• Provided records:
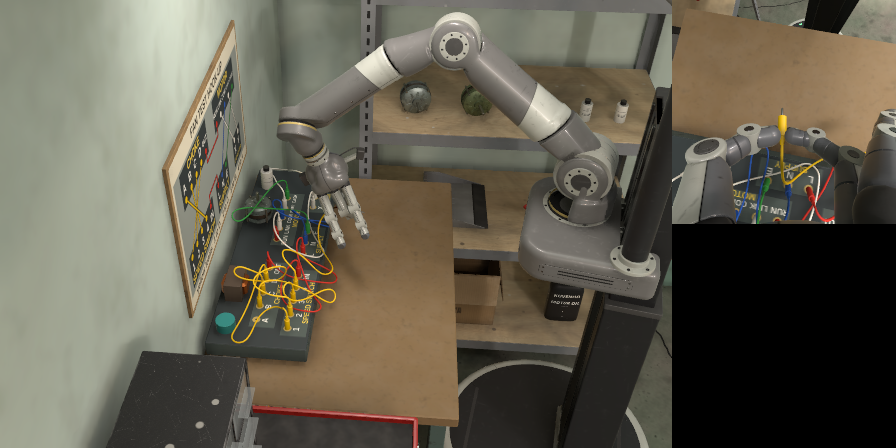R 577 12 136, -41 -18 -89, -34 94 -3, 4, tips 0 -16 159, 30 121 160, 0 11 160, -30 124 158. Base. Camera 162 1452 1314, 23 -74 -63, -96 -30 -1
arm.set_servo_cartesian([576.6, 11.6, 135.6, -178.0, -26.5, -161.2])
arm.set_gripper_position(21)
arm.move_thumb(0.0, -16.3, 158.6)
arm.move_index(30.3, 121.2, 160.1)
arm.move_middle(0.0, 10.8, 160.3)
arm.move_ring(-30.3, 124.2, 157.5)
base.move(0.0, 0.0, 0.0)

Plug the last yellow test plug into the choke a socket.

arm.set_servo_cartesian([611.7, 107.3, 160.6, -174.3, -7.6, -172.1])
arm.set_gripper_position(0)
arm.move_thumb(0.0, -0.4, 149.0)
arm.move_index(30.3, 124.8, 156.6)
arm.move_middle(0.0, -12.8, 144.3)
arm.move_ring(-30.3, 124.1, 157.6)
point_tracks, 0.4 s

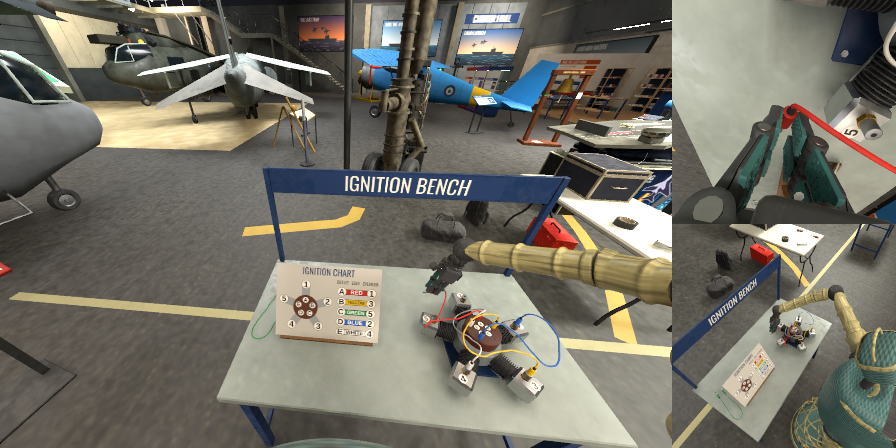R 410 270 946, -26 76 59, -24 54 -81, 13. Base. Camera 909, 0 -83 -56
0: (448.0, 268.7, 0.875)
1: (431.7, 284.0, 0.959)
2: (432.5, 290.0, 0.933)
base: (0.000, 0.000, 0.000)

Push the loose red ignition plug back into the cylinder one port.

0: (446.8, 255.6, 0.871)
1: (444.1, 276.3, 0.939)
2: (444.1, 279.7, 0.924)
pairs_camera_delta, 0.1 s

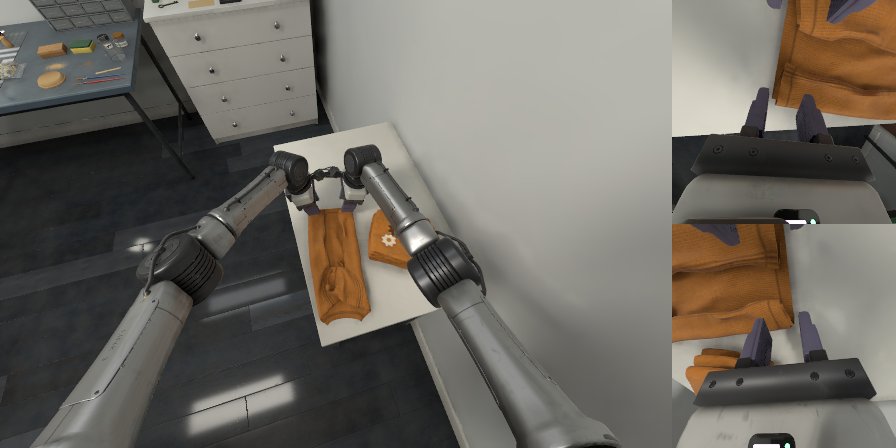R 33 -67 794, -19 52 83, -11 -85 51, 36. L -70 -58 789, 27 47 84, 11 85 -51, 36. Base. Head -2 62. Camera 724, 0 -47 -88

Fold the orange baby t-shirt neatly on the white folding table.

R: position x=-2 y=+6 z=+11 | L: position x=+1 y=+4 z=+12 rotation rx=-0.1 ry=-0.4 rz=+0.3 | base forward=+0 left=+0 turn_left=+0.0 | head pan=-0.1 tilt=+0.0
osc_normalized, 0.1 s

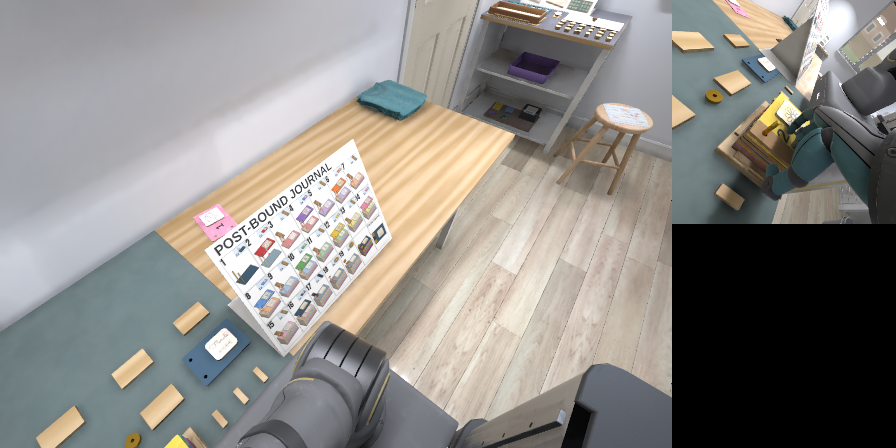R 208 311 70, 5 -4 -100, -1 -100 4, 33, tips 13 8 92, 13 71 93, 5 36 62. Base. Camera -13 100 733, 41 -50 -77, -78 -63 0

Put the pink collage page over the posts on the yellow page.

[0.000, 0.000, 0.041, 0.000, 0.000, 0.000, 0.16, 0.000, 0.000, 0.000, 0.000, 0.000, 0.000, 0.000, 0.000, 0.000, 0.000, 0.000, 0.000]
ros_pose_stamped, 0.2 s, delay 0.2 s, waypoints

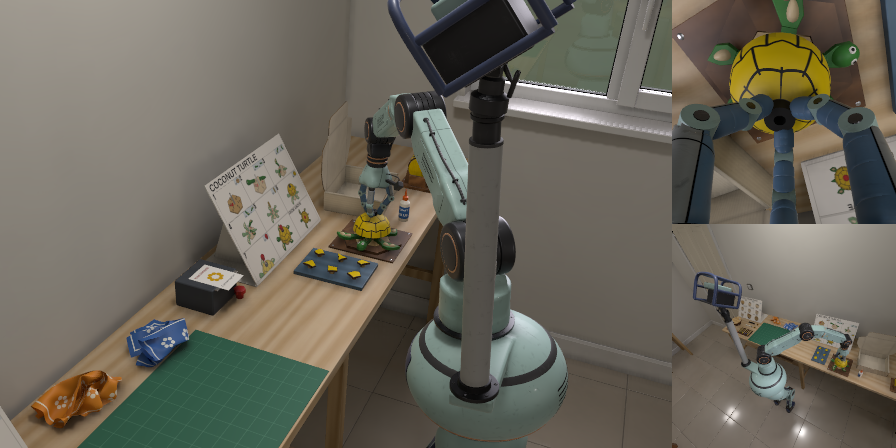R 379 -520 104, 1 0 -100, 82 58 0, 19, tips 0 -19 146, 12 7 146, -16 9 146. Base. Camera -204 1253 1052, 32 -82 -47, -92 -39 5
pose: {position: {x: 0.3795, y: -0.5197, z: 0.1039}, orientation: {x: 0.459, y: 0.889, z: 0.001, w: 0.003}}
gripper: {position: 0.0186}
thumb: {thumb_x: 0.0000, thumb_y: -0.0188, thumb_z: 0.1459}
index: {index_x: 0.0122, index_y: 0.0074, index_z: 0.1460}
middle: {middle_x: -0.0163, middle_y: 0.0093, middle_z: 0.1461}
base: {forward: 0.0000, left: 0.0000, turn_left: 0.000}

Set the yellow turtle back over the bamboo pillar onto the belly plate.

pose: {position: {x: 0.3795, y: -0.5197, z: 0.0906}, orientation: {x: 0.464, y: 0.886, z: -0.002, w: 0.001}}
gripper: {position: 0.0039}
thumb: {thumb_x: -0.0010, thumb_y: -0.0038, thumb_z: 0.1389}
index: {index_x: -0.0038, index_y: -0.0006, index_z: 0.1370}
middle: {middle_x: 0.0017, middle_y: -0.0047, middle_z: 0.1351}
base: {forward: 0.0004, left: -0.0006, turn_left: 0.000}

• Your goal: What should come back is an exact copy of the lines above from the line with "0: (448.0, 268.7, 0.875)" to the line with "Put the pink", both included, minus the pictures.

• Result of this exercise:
0: (448.0, 268.7, 0.875)
1: (431.7, 284.0, 0.959)
2: (432.5, 290.0, 0.933)
base: (0.000, 0.000, 0.000)

Push the loose red ignition plug back into the cylinder one port.

0: (446.8, 255.6, 0.871)
1: (444.1, 276.3, 0.939)
2: (444.1, 279.7, 0.924)
pairs_camera_delta, 0.1 s

R 33 -67 794, -19 52 83, -11 -85 51, 36. L -70 -58 789, 27 47 84, 11 85 -51, 36. Base. Head -2 62. Camera 724, 0 -47 -88

Fold the orange baby t-shirt neatly on the white folding table.

R: position x=-2 y=+6 z=+11 | L: position x=+1 y=+4 z=+12 rotation rx=-0.1 ry=-0.4 rz=+0.3 | base forward=+0 left=+0 turn_left=+0.0 | head pan=-0.1 tilt=+0.0
osc_normalized, 0.1 s

R 208 311 70, 5 -4 -100, -1 -100 4, 33, tips 13 8 92, 13 71 93, 5 36 62. Base. Camera -13 100 733, 41 -50 -77, -78 -63 0

Put the pink collage page over the posts on the yellow page.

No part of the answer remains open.